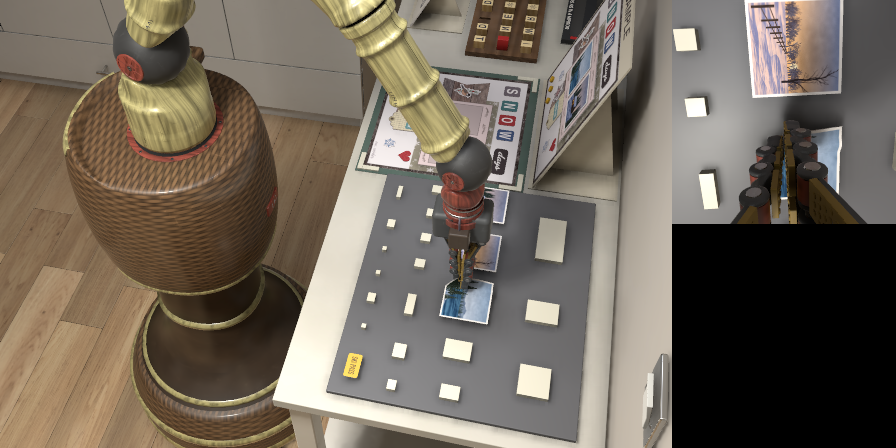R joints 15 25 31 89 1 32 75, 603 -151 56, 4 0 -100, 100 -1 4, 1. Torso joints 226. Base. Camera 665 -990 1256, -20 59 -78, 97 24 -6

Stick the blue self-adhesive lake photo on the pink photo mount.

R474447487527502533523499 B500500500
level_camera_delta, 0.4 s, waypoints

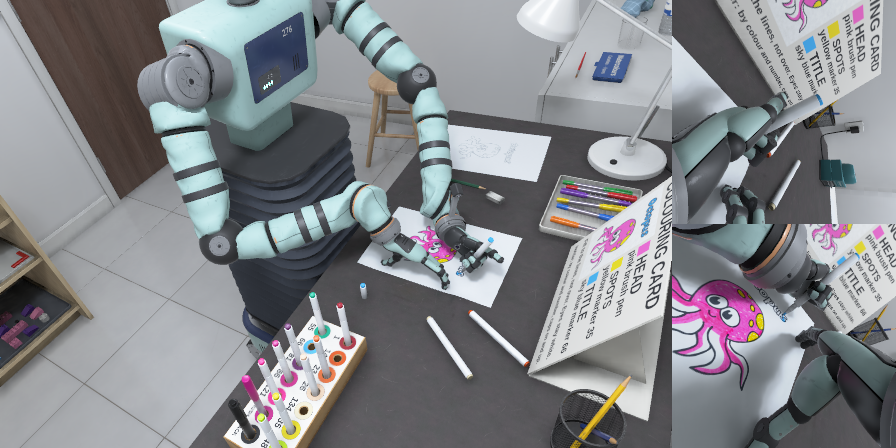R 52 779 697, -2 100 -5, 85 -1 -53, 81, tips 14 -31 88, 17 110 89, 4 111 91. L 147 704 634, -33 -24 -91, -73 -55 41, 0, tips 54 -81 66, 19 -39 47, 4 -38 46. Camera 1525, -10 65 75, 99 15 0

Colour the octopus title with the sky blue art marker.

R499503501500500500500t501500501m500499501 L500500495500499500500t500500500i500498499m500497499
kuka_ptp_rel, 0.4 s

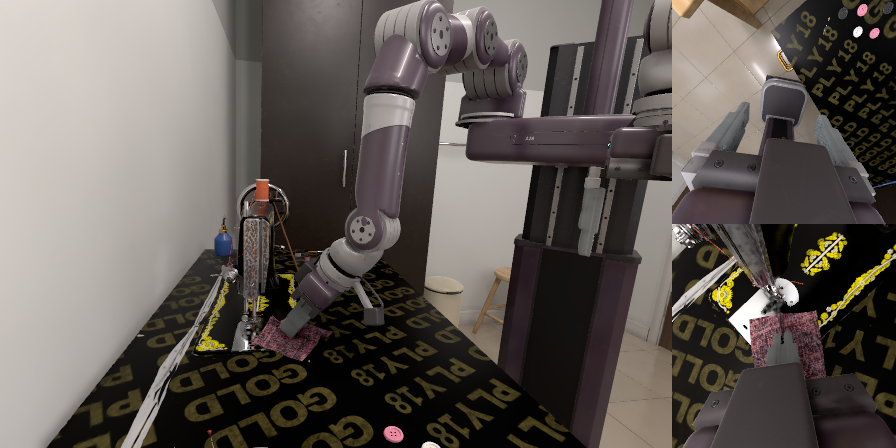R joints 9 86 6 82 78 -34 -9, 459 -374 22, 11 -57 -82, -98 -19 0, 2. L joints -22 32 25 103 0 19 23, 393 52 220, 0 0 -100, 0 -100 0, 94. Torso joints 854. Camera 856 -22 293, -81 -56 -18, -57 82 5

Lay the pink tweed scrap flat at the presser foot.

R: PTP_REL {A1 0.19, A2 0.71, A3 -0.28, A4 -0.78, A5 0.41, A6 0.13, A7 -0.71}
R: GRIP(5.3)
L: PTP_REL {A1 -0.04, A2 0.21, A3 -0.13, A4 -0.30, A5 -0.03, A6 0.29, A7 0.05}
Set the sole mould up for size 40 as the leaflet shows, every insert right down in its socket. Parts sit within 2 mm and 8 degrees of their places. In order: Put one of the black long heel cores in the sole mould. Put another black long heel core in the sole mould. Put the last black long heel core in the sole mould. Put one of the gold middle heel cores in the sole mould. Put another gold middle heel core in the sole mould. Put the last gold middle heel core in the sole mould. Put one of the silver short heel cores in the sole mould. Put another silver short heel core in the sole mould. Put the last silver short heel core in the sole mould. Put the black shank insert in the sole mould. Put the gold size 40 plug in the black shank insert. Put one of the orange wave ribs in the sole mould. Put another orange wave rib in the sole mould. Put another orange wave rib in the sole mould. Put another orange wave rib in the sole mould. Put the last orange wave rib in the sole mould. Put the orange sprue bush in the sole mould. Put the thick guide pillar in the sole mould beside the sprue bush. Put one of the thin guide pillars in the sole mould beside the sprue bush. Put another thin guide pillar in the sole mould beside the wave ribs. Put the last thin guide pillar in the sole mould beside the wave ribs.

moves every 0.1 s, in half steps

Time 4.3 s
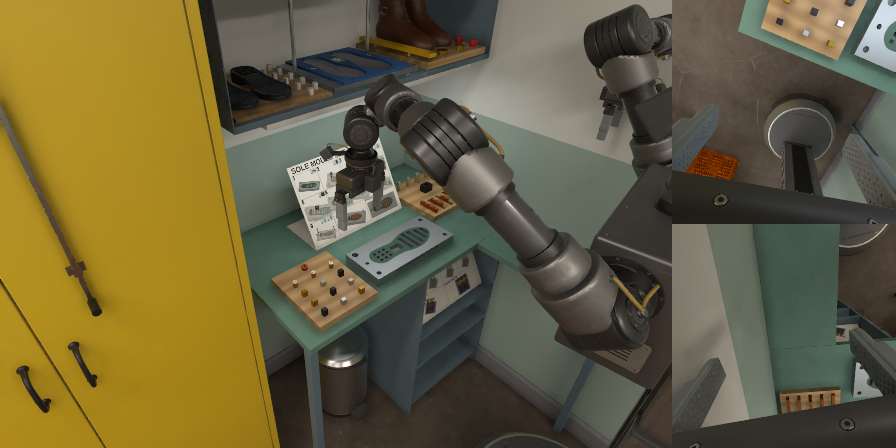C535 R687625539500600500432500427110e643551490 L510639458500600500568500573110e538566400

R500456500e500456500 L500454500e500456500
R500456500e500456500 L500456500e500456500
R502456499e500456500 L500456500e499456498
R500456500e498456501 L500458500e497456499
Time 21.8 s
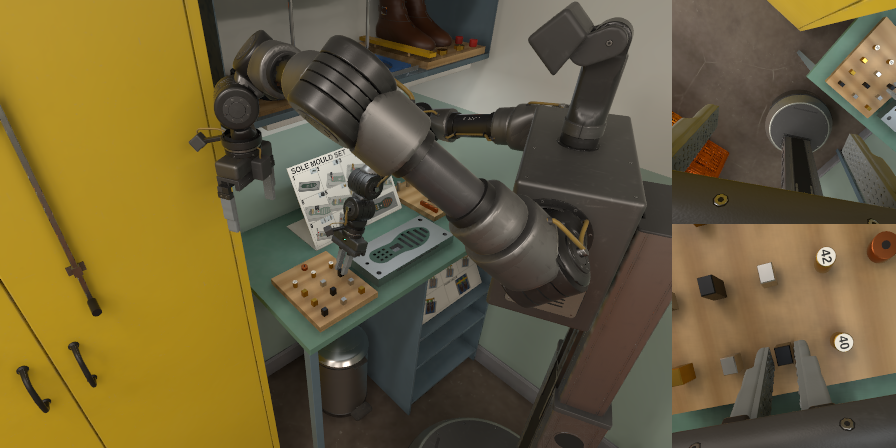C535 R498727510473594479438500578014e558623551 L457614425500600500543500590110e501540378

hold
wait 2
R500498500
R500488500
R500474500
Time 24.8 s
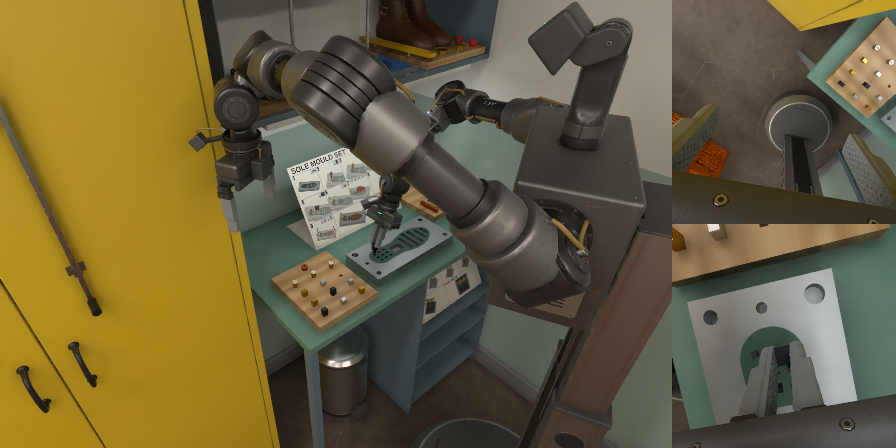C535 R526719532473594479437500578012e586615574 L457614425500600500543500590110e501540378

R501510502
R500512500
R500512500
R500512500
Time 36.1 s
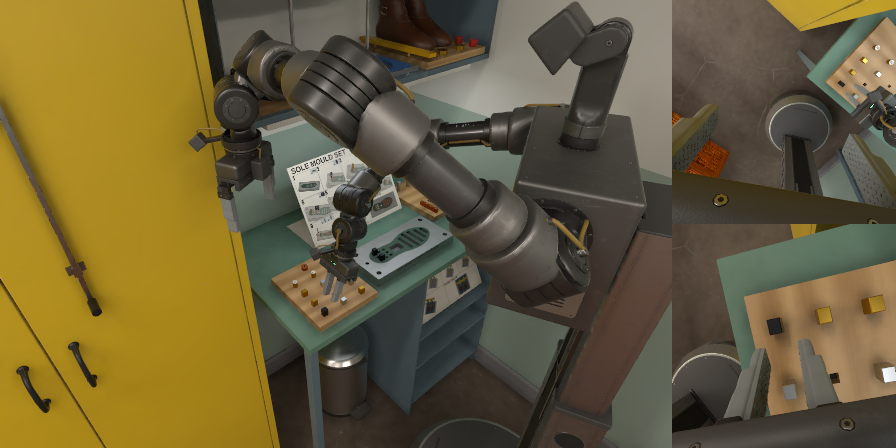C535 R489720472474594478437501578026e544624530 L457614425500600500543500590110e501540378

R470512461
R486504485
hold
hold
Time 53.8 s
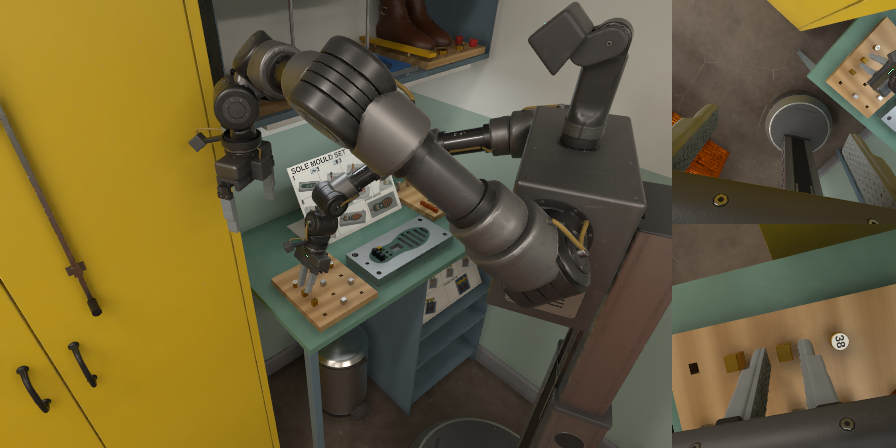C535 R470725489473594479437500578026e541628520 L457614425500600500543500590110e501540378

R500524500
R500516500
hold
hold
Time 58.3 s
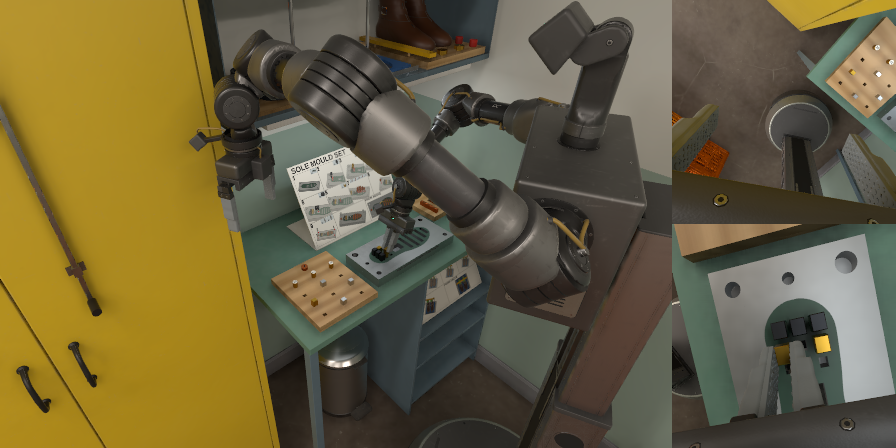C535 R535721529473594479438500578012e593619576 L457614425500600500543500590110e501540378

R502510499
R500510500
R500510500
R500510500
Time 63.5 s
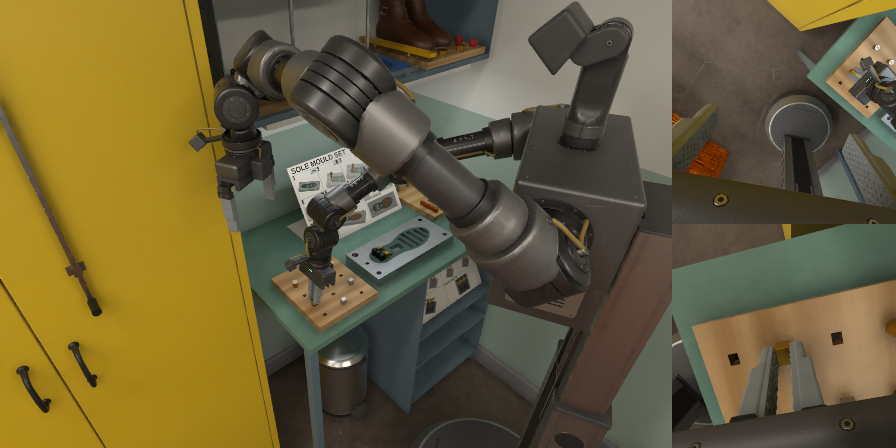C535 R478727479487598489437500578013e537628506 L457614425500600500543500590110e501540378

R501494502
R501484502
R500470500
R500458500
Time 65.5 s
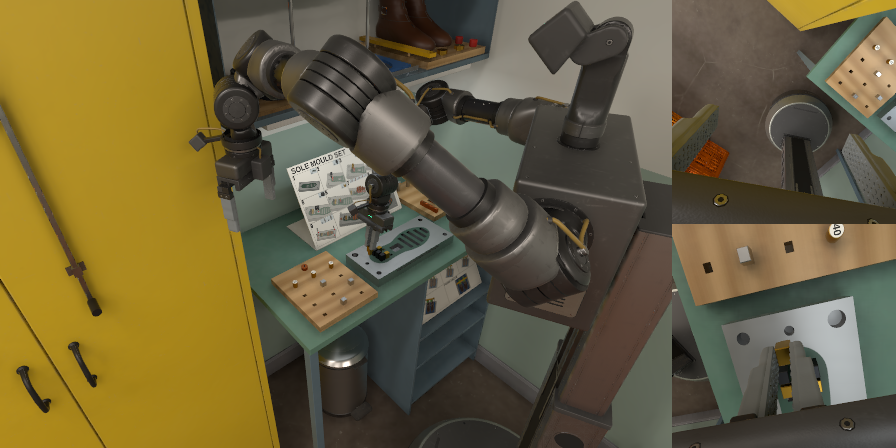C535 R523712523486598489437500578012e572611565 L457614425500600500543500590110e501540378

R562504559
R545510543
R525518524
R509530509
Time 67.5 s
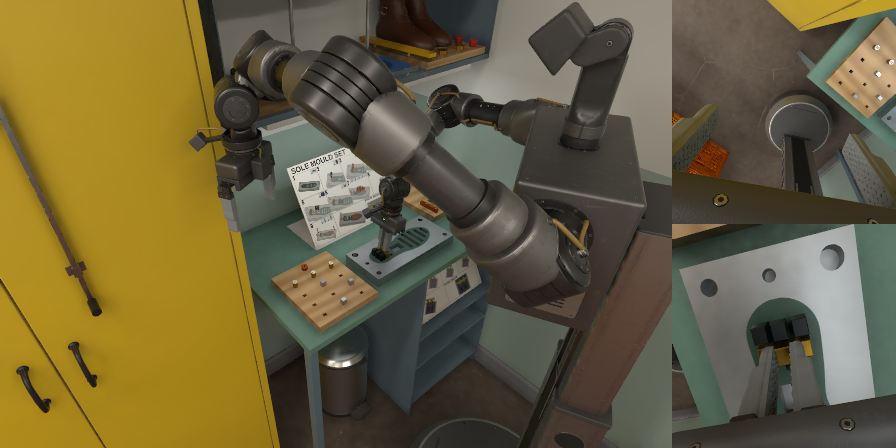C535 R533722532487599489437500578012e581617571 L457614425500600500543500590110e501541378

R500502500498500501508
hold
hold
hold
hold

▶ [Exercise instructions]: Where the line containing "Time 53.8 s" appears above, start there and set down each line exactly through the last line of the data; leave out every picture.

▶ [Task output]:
Time 53.8 s
C535 R470725489473594479437500578026e541628520 L457614425500600500543500590110e501540378

R500524500
R500516500
hold
hold
Time 58.3 s
C535 R535721529473594479438500578012e593619576 L457614425500600500543500590110e501540378

R502510499
R500510500
R500510500
R500510500
Time 63.5 s
C535 R478727479487598489437500578013e537628506 L457614425500600500543500590110e501540378

R501494502
R501484502
R500470500
R500458500
Time 65.5 s
C535 R523712523486598489437500578012e572611565 L457614425500600500543500590110e501540378

R562504559
R545510543
R525518524
R509530509
Time 67.5 s
C535 R533722532487599489437500578012e581617571 L457614425500600500543500590110e501541378

R500502500498500501508
hold
hold
hold
hold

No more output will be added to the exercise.